Book-bot.com - read famous books online for free

The Adventure of Living : a Subjective Autobiography by John St. Loe Strachey
page 38 of 521 (07%)
I had, in a word, all the pride of a second son, a creature devoted to
carving his own way to fame and fortune. I will not say that my parents
wanted to console me for being a second son and for seeing my elder
brother inherit the estate and Sutton the beloved, for that was never
thought of or dreamt of by them, or by me. On the contrary, I was told
in all sincerity, and firmly believe now, as I did then, that though
somebody must keep the flame alight on the family altar, where it was
lighted so long ago, and though this duty fell to the eldest son, I need
not envy him. He was tied. I as a younger son was left free,
untrammelled, the world before me. If I was worthy of my fate, the ball
was at my feet.

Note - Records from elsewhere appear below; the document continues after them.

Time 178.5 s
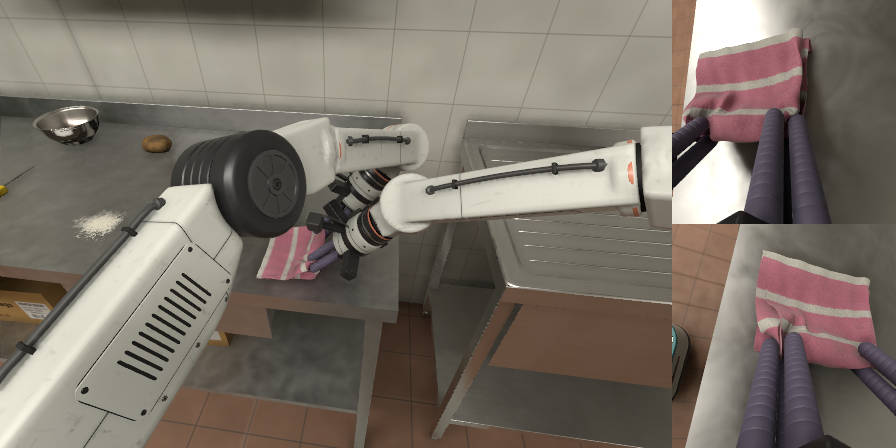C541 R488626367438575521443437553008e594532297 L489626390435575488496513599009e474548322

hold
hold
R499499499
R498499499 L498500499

Such was the policy of younger sons, and so it was
handed on to me.

Again, I was fortunate in being brought up in the country, and not in
London or near some great town;--in being, that is, the inmate of "an
English country-house" in the accepted sense, a place to which a certain
definite way of life pertains, especially when the house is not bought,
but inherited, and is regarded with a peculiar veneration and admiration
by all who live in it.

The love of some old "house in the country" constitutes a family
freemasonry, of which those who have not actually experienced it can
form no conception. It unites those who differ in opinion, in age, in
outlook on life, and in circumstances. It is the password of the heart.

Call a dog-kennel Sutton, and I should love it. How much more so when it
stands beside its sheltering elms and limes, with its terraces looking
to the blue line of Mendip, its battlemented and flower-tufted fortress
wall, and its knightly Tower built for security and defence.